Avantage à la France
De fait, l'Eigsi n'est pas la seule école d'ingénieurs française à prendre pied au Maroc. L'Esiea (2) s'est ainsi installée sur place l'an dernier, à Casablanca elle aussi. L'Epitech (groupe Ionis) a ouvert en septembre son campus, toujours à Casablanca. Et le groupe Supinfo vient de dévoiler un très ambitieux projet marocain, avec pas moins de huit campus ou implantations en cinq ans. Au programme, cycle préparatoire, cycle ingénieur (avec double diplôme), mastères, formation continue, certificats spécialisés... Problème, toutefois : depuis quelques années, l'enseignement des disciplines scientifiques doit être dispensé en arabe. Résultat, les élèves éprouvent ensuite quelques difficultés à suivre un cursus en français...

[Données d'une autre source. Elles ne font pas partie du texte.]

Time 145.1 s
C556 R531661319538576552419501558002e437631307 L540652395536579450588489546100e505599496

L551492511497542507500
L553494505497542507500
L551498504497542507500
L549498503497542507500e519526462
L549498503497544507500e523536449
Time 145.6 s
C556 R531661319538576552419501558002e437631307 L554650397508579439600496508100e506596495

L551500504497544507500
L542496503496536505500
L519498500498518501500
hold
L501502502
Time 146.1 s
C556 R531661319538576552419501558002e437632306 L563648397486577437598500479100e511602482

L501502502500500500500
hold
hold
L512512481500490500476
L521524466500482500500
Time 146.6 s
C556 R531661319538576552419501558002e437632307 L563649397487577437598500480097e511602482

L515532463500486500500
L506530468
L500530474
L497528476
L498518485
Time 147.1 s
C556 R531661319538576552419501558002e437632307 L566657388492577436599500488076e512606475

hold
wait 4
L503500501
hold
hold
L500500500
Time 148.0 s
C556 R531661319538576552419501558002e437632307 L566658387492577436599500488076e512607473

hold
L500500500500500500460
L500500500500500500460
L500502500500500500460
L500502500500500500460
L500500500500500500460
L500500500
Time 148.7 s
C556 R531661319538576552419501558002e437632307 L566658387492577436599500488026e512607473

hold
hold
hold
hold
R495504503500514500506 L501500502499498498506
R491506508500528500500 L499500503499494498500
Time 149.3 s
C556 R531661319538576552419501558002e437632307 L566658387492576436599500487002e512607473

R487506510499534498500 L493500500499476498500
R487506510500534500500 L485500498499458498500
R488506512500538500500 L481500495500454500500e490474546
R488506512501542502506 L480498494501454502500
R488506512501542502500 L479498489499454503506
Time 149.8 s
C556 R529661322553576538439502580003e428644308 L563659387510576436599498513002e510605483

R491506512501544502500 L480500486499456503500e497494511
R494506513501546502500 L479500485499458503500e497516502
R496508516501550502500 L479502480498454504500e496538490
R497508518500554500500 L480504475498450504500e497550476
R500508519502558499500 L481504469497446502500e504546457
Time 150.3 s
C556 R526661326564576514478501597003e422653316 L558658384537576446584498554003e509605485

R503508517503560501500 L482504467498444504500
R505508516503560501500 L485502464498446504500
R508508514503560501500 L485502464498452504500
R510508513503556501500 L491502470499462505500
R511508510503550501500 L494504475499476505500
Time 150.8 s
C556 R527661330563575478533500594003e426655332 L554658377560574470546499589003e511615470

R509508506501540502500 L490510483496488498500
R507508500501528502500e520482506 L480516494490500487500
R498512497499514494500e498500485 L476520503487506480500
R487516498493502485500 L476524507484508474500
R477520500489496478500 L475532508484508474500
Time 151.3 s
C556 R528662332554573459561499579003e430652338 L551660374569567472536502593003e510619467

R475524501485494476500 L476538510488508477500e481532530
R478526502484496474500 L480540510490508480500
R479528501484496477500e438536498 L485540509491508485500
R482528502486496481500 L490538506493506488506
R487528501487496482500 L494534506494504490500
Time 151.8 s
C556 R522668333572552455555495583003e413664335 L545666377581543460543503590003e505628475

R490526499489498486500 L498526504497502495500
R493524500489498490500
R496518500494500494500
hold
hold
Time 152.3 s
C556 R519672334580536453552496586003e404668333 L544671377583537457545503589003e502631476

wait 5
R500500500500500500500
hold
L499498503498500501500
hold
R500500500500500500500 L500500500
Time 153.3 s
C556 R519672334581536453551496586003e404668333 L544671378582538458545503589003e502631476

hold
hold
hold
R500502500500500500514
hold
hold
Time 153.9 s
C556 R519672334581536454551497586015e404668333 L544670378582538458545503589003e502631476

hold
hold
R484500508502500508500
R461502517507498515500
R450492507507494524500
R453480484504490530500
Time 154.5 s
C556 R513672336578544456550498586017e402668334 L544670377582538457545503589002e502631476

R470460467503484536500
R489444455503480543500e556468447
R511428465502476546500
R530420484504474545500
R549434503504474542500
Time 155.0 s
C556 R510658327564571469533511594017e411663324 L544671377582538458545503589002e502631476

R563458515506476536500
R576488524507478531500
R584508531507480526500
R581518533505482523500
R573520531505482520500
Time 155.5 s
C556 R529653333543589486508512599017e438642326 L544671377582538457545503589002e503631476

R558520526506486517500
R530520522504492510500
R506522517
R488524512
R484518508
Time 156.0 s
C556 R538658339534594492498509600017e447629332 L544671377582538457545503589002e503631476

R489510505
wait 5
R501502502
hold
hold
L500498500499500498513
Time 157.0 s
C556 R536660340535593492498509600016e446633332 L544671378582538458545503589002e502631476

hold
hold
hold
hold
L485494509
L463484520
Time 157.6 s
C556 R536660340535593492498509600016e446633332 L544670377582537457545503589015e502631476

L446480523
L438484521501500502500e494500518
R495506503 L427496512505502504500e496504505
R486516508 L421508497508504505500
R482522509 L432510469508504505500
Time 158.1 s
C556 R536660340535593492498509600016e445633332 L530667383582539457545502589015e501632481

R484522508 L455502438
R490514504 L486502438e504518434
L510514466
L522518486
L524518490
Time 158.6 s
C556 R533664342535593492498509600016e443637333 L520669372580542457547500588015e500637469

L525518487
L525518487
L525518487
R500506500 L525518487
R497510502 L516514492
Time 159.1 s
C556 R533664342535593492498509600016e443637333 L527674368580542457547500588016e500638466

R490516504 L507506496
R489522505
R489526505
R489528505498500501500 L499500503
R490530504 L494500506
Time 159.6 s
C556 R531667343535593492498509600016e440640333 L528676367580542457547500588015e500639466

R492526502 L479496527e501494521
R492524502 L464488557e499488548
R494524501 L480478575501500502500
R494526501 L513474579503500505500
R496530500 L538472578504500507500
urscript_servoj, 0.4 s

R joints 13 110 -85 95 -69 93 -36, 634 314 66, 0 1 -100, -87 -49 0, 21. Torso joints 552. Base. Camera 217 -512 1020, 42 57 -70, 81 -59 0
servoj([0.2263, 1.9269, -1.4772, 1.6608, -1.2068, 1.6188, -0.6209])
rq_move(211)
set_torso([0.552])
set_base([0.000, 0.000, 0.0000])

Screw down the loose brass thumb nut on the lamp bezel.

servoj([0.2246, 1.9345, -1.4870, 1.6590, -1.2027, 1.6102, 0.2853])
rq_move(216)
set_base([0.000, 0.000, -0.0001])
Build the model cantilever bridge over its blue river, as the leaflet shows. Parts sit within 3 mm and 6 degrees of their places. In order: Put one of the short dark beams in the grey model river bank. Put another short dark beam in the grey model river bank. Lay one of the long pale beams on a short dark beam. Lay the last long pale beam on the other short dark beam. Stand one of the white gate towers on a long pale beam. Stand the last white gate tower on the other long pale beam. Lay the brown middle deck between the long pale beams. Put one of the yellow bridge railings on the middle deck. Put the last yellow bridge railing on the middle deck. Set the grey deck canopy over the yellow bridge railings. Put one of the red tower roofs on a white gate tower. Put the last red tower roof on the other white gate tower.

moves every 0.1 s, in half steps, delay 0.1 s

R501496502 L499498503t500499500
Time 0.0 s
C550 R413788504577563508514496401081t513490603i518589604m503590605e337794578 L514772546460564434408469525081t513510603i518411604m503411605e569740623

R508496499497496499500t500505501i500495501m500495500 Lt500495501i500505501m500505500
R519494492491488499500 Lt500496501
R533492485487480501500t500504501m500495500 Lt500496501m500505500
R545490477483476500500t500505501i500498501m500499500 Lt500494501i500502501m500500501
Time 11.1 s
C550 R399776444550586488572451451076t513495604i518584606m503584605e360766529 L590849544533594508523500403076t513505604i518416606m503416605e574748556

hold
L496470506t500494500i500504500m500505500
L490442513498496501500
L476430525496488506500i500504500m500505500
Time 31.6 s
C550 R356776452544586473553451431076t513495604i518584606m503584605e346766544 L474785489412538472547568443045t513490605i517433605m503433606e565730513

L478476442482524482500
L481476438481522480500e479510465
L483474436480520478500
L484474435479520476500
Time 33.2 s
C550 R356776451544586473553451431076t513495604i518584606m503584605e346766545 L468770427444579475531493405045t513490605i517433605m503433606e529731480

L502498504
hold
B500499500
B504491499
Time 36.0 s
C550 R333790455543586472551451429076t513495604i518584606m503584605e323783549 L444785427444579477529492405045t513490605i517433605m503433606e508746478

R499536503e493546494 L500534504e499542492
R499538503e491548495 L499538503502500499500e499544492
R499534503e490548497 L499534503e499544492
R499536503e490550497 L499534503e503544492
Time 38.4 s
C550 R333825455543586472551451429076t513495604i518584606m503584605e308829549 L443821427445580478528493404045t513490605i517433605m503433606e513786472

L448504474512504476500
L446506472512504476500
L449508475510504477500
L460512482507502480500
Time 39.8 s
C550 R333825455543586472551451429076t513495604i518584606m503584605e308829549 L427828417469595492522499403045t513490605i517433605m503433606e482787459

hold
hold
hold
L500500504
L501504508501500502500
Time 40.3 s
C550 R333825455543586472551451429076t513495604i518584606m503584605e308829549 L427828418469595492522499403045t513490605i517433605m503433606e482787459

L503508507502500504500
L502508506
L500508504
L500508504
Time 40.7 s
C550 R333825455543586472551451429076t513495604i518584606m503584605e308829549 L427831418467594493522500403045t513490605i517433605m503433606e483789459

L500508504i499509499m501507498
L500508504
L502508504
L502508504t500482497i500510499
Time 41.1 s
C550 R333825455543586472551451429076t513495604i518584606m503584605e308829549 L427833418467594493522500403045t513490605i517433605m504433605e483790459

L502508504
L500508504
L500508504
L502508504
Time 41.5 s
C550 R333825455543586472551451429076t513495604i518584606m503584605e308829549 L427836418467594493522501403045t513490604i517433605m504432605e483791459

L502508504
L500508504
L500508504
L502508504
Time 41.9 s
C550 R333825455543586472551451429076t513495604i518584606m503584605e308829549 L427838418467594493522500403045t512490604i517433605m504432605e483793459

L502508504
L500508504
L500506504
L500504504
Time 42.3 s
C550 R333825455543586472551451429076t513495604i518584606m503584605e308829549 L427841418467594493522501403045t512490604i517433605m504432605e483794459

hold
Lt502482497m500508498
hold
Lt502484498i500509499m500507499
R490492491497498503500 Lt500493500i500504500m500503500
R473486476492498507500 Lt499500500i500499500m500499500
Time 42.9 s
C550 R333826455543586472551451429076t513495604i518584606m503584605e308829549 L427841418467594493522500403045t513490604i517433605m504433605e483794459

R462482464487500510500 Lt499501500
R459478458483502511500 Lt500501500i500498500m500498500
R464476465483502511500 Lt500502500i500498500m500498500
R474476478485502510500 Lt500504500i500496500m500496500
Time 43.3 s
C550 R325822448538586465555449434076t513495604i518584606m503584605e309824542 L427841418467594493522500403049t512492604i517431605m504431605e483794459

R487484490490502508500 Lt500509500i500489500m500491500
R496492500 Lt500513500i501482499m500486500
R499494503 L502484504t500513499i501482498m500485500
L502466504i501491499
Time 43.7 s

De leur côté, les écoles de gestion ne sont pas en reste. L'ESC Toulouse forme des bac +3 en formation continue et propose aussi deux mastères, en marketing, management, communication et en audit comptable et financier. Grenoble EM a tissé des liens étroits avec l'Esca (3) de Casablanca, notamment pour un mastère en logistique et un MBA. L'ESC Lille offre également un mastère en logistique. Les universités s'y mettent aussi : les IAE de Strasbourg et de Valenciennes, l'université de Nice sont présents au Maroc. La CFCIM a aussi aidé à la création de l'EFA (Ecole française des affaires), qui forme des cadres à bac +3. Enfin, le CNAM (Conservatoire national des arts et métiers) propose la gamme complète de ses formations à distance, tant en management que dans les disciplines techniques.

Reste que les institutions françaises, si elles disposent d'un certain avantage au départ, ne sont pas seules en lice. « Plusieurs autres pays ont compris que la formation constituait un bon levier pour conquérir des parts de marché au Maroc », observe Dominique Brunin. Des universités ou des institutions américaines, mais aussi du Canada, de Grande-Bretagne, d'Italie ou d'Espagne avancent leurs pions. « Par tradition, nous sommes plus proches du système éducatif français, indique Mohammed Barkaoui. Mais nous souhaitons choisir ce qui sera le meilleur pour notre pays. »

(1) HEI à Lille, Esigelecà Rouen et EPF à Sceaux.
(2) Ecole supérieure d'informatique, électroniqueet automatique.
(3) Ecole supérieure du commerce et des affaires.